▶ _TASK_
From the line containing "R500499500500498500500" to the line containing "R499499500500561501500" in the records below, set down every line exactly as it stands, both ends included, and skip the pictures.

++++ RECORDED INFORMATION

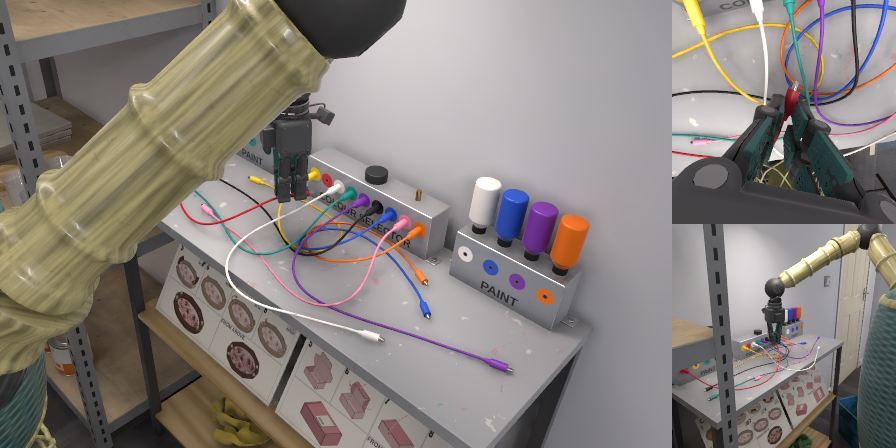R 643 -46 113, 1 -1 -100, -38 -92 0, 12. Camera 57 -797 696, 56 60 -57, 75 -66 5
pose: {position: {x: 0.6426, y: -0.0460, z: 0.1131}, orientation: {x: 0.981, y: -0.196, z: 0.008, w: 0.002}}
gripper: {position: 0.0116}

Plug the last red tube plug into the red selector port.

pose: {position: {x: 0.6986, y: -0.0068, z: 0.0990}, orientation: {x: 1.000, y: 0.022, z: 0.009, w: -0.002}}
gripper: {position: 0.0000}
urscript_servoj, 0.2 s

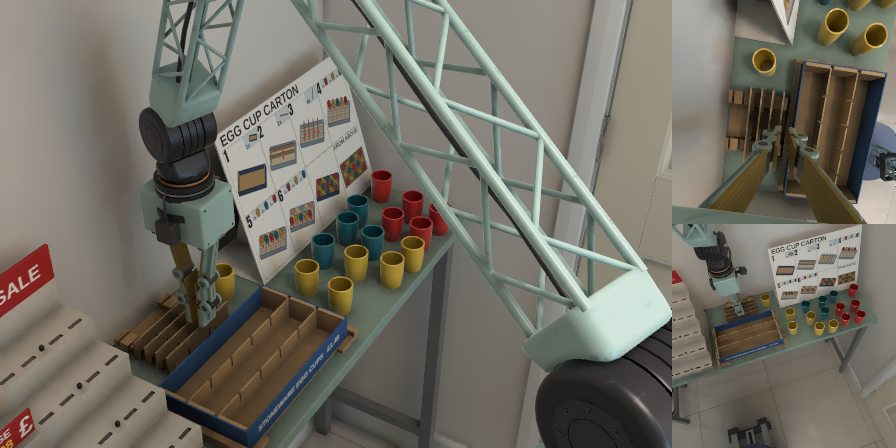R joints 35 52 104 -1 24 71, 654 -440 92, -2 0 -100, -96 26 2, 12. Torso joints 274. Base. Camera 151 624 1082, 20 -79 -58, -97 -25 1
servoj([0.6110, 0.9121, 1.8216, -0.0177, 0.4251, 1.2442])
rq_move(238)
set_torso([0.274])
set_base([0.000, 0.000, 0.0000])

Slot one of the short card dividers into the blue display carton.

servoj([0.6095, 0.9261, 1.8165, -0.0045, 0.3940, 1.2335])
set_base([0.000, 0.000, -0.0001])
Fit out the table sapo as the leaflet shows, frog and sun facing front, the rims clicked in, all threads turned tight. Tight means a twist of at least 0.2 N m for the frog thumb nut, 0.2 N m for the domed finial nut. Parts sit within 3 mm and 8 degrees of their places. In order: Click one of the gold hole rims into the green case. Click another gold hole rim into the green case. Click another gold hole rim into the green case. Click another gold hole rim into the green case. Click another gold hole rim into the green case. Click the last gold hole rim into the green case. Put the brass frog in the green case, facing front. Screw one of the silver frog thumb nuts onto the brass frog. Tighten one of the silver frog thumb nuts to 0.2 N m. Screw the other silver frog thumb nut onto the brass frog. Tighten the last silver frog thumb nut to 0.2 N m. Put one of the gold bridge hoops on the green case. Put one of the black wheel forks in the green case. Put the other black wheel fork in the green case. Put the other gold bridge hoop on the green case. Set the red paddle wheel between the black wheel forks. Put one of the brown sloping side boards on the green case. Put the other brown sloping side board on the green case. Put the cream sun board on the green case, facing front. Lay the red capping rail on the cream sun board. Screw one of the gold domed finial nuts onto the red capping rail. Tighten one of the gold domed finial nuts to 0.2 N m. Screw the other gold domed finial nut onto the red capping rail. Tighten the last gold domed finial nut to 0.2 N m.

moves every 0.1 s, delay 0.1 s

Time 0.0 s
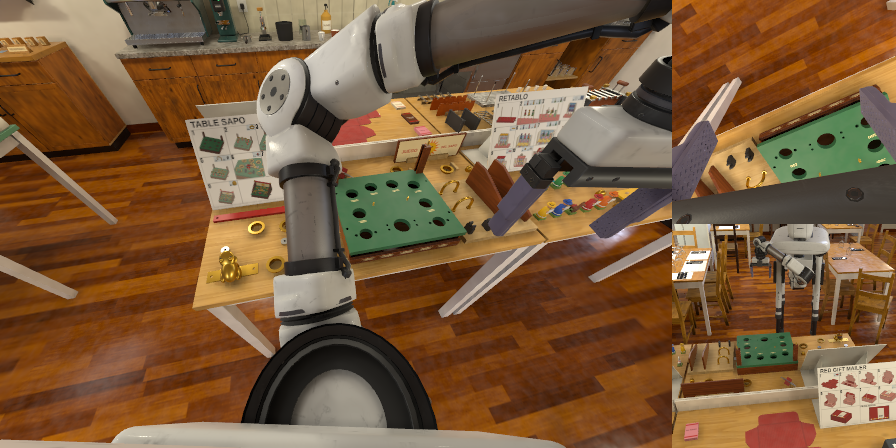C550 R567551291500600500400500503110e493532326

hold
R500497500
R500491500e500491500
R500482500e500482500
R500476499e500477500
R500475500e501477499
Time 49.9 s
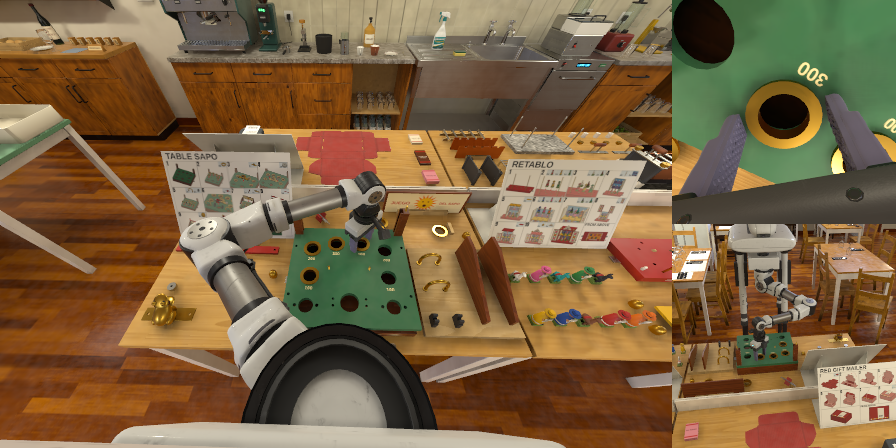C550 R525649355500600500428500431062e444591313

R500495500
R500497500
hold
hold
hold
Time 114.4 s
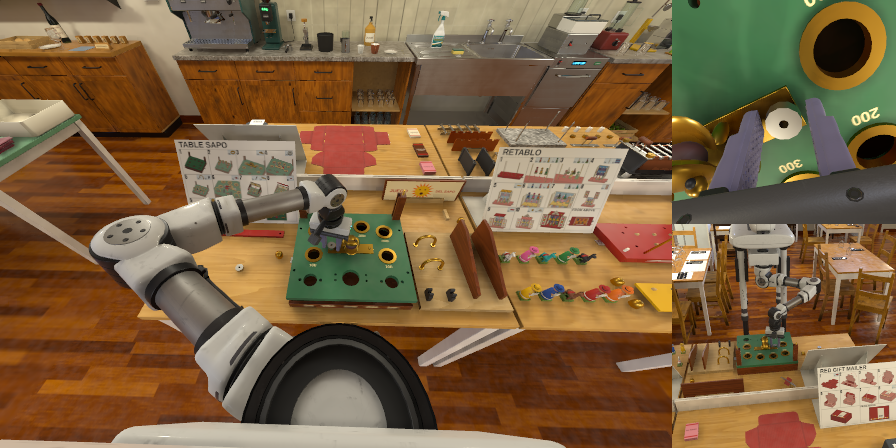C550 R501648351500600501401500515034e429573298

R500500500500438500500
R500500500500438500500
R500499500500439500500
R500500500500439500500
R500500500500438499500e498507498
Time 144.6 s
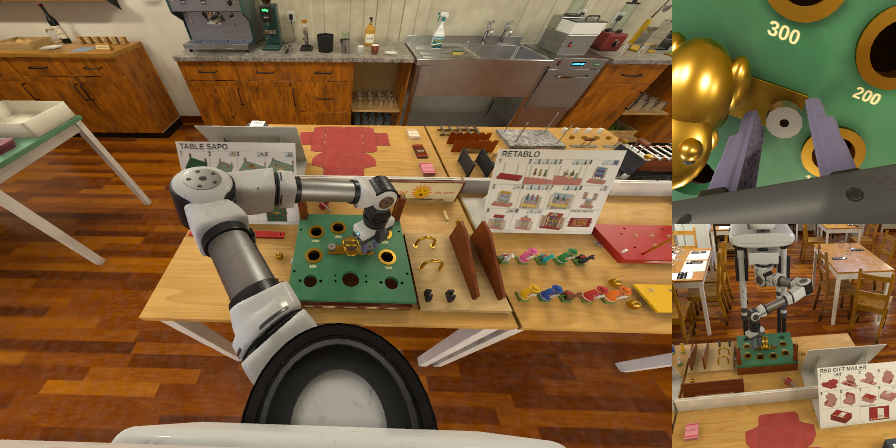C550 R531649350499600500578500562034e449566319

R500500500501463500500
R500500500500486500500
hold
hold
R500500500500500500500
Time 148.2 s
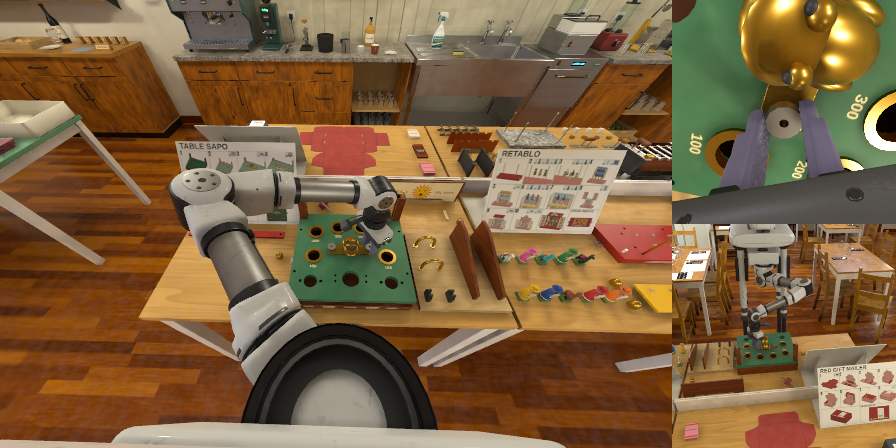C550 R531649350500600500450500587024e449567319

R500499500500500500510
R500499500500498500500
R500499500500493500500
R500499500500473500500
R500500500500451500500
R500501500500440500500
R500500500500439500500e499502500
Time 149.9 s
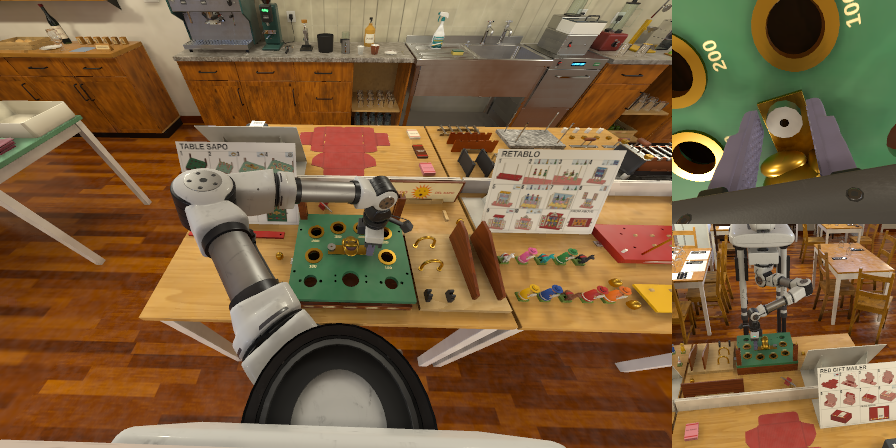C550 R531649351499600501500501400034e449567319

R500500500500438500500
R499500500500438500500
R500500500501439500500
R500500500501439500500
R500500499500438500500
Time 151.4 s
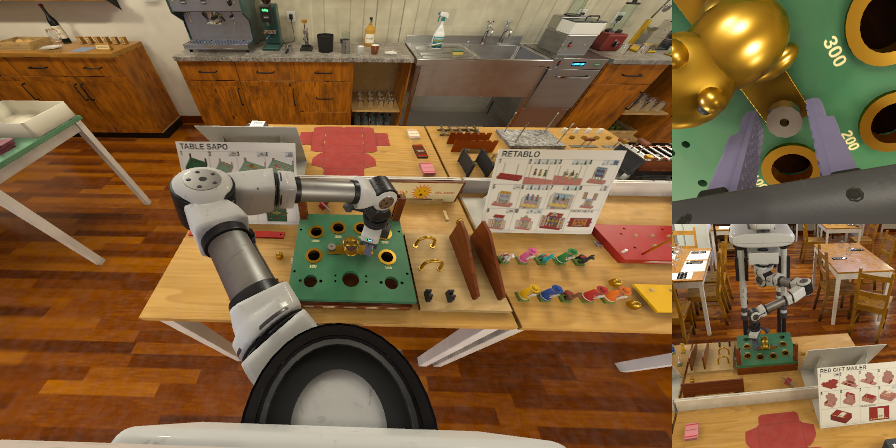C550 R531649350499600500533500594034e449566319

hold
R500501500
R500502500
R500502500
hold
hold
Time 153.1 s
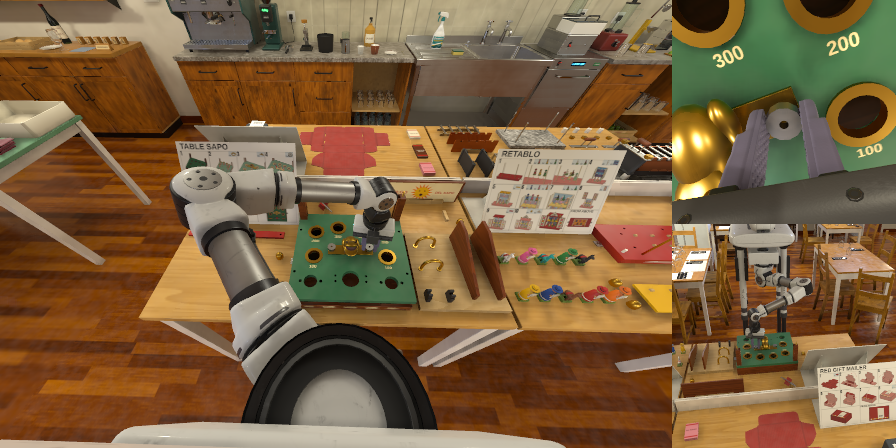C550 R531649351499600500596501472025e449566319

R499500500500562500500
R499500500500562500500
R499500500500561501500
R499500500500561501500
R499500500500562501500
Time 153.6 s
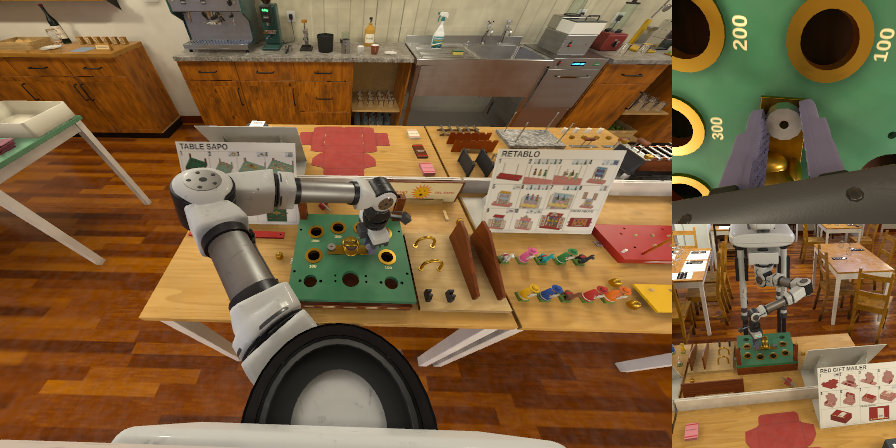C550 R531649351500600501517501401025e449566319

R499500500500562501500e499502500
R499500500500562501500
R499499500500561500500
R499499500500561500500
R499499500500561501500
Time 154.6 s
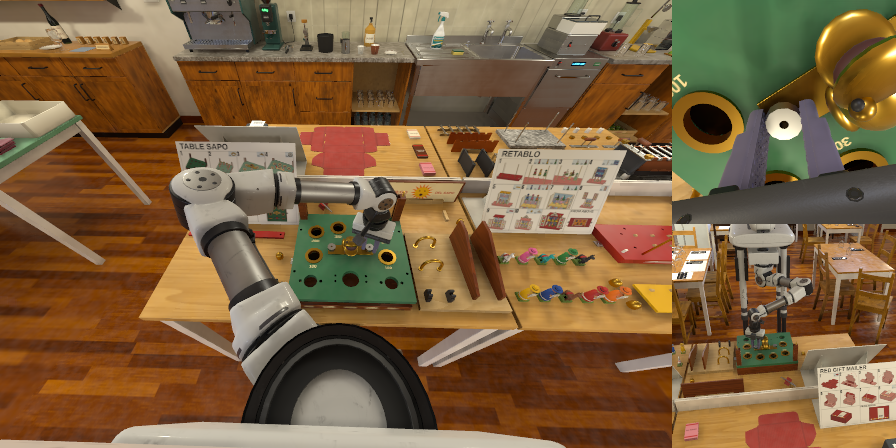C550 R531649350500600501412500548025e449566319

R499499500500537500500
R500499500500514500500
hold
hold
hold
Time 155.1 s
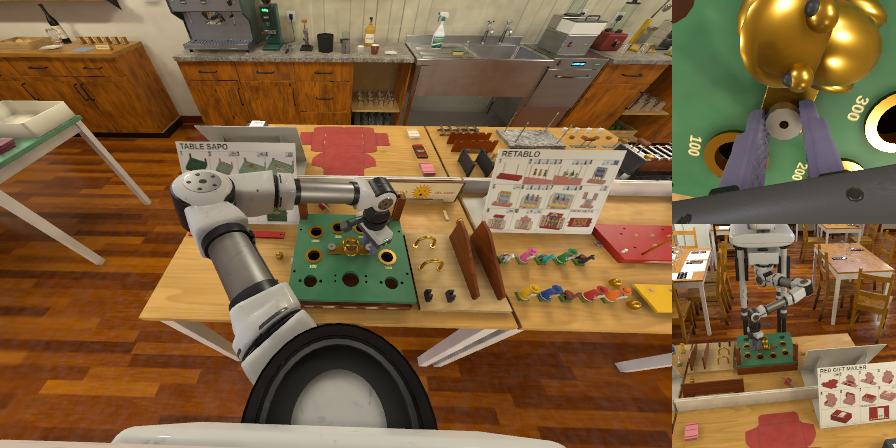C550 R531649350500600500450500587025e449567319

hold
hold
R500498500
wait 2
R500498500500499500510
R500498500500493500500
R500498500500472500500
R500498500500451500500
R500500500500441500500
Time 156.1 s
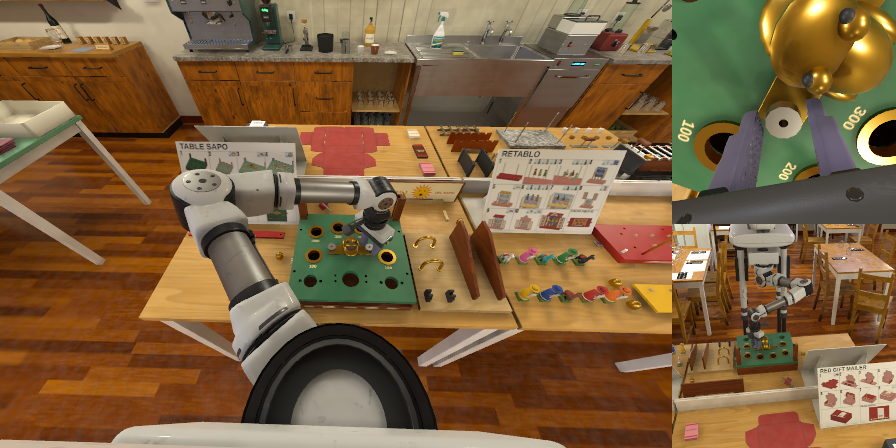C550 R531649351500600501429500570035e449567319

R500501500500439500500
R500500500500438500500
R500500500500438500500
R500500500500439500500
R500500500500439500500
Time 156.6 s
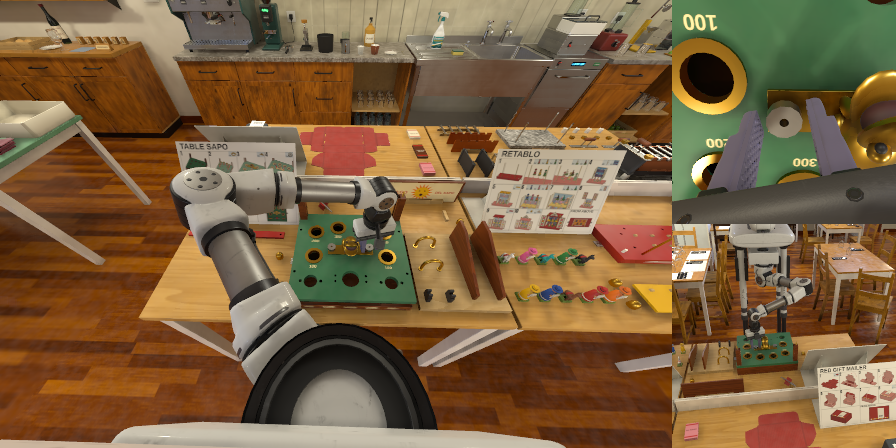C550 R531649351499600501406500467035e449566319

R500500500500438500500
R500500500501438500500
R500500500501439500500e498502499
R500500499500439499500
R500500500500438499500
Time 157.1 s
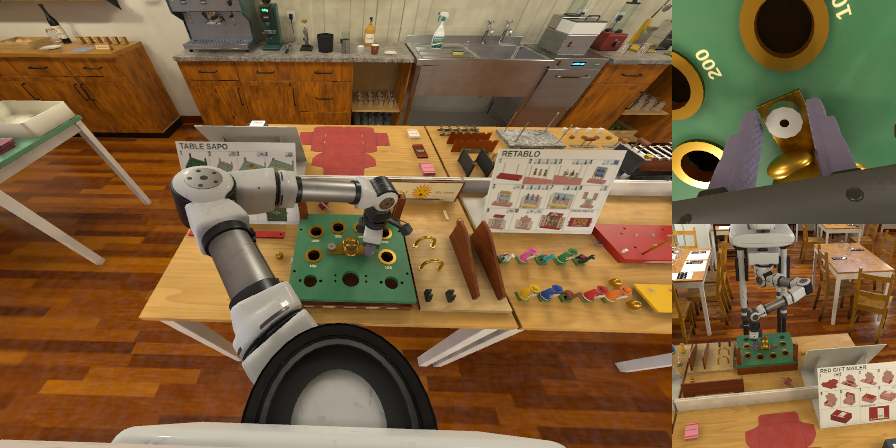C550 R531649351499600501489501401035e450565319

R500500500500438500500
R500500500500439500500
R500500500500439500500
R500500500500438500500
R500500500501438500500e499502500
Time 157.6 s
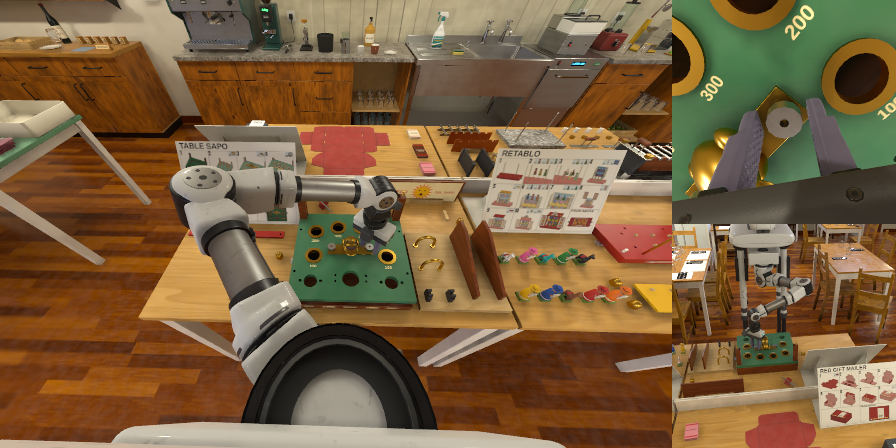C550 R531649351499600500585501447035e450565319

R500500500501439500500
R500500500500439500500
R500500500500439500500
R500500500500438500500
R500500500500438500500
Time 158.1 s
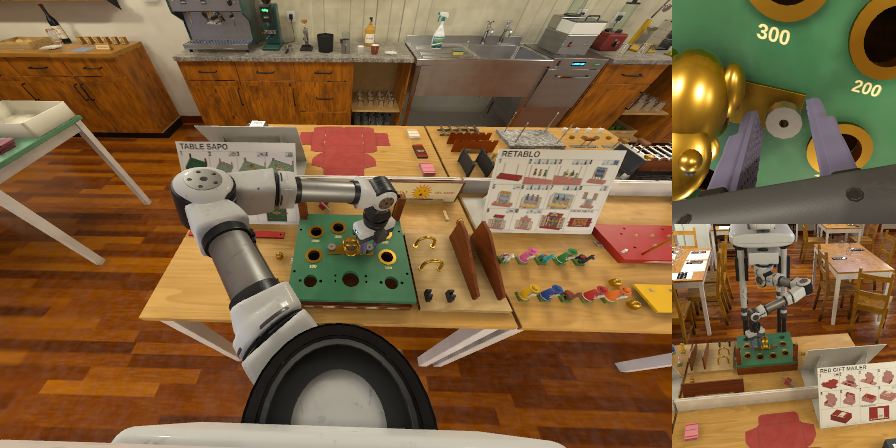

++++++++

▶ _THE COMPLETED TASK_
R500499500500498500500
R500499500500493500500
R500499500500473500500
R500500500500451500500
R500501500500440500500
R500500500500439500500e499502500
Time 149.9 s
C550 R531649351499600501500501400034e449567319

R500500500500438500500
R499500500500438500500
R500500500501439500500
R500500500501439500500
R500500499500438500500
Time 151.4 s
C550 R531649350499600500533500594034e449566319

hold
R500501500
R500502500
R500502500
hold
hold
Time 153.1 s
C550 R531649351499600500596501472025e449566319

R499500500500562500500
R499500500500562500500
R499500500500561501500
R499500500500561501500
R499500500500562501500
Time 153.6 s
C550 R531649351500600501517501401025e449566319

R499500500500562501500e499502500
R499500500500562501500
R499499500500561500500
R499499500500561500500
R499499500500561501500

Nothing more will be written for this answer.